Myelodysplastic syndrome (MDS)
Hematopoietic Stem Cell Transplantation
When is hematopoietic stem cell transplantation required for myelodysplastic syndrome?
Allogeneic hematopoietic stem cell transplantation is a complex but potentially curative treatment for myelodysplastic syndrome (MDS). It involves intensive treatment with chemotherapy and sometimes radiation to destroy the diseased bone marrow, followed by a transplant of healthy donor stem cells to reestablish normal bone marrow function.
This approach is generally considered for younger patients or those with a high-risk form of MDS. However, the development of reduced-intensity conditioning regimens has made it possible for older patients or those with other health issues to undergo transplantation. For those at high risk, transplantation is recommended soon after diagnosis, while for those at lower risk, it may be deferred until other treatments have been tried or the disease begins to progress.

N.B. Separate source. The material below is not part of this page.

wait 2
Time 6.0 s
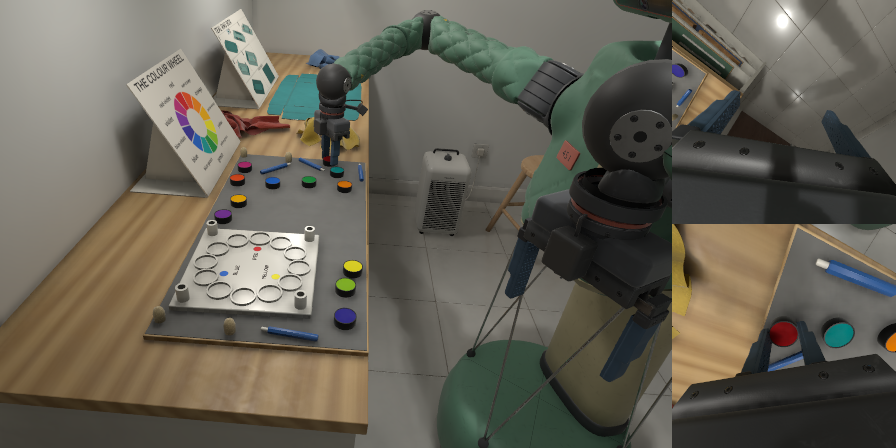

Finding a matched donor usually starts with the patient's siblings, but if no sibling match is found, other options include unrelated donors with full or partial HLA matches or even haploidentical family members. Fortunately, the outcomes between different types of donors are becoming increasingly comparable. Though bone marrow has traditionally been the source of stem cells for transplantation, the use of peripheral blood stem cells has become more common. This method has several benefits, including faster recovery of bone marrow function, potentially lower relapse rates, and possibly better overall disease-free survival when compared to bone marrow transplants.
What are the outcomes of allogeneic hematopoietic stem cell transplantation?
The prognosis after allogeneic hematopoietic stem cell transplantation for Myelodysplastic Syndrome (MDS) is influenced heavily by the patient's age at the time of the procedure and the risk category of their disease. Clinical trials from the early 2000s indicate that patients under 50, with a low-risk disease profile, and who received a transplant from a fully matched sibling donor, often saw long-term survival rates above 50%. For those with high-risk MDS, the long-term survival was around 30-40%.
At the Catholic Hematology Hospital, the 5-year survival rate following allogeneic hematopoietic stem cell transplantation in patients with low-risk MDS has been over 60%. For patients with high-risk MDS, the survival rate falls to below 40%.
If the disease relapses after transplantation, treatment options may include hypomethylating agents like Vidaza or Dacogen, donor lymphocyte infusion, or a possible second stem cell transplantation. The choice of treatment greatly depends on the patient's condition and overall health. Ongoing research aims to enhance the effectiveness of stem cell transplantation for MDS. Efforts are focused on developing maintenance therapies post-transplant, preemptive treatments for any remaining disease, and improved management of graft-versus-host disease. These areas of research hold promise for significant improvements in MDS treatment outcomes in the foreseeable future.